Suatu malam, beberapa hari yang lalu…
AKU terlonjak. Sebuah nama terbaca di layar telepon genggamku.
Itu atasanku. Mantan atasanku, tepatnya.
Sudah lama kami tak bertemu. Kami berada di negara yang berbeda, terpisah jarak separuh belahan dunia. Janji- janji untuk saling mengunjungi, belum juga terjadi.
Tapi seperti yang sudah sering dikatakan orang, jarak boleh memisahkan, tapi hati bisa tetap dekat.
Mantan atasan ini, salah satu atasan terbaik yang pernah kupunya.
Filsuf, dia itu. Sangat cerdas, baik dan rendah hati.
Dia mendekati para anak buah dengan cara yang cocok untuk masing- masing anak buah. Customized.

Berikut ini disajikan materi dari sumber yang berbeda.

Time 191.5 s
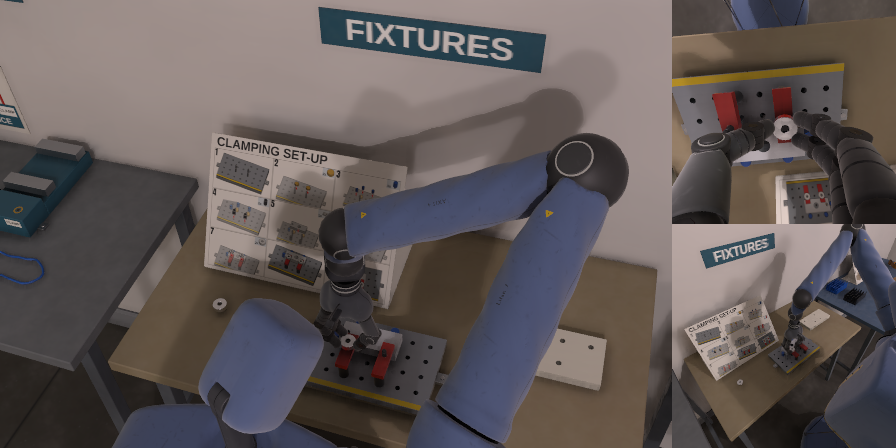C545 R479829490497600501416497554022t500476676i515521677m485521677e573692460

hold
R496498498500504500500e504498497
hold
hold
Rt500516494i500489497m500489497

Mantan atasanku ini sabar mendengarkan salah seorang anak buahnya, seorang manager yang dulu selevel denganku, yang selalu memberikannya berjuta detail dan laporan hasil kerja dan ‘meminta petunjuk’. Tapi sebaliknya, dia ini, juga bisa mempercayai orang seperti aku, yang jika memang tak perlu, akan mengerjakan saja sendiri apa yang menjadi tugasku tanpa banyak laporan ini-itu. Yang penting, hasil bisa ditunjukkan dan aku melakukannya dengan cara yang sesuai koridor. That’s all.
Mantan atasanku ini, bahkan tahu cara menyenangkan hatiku. Dia tahu pemberian apa yang bisa membuatku senang walau harganya tak seberapa.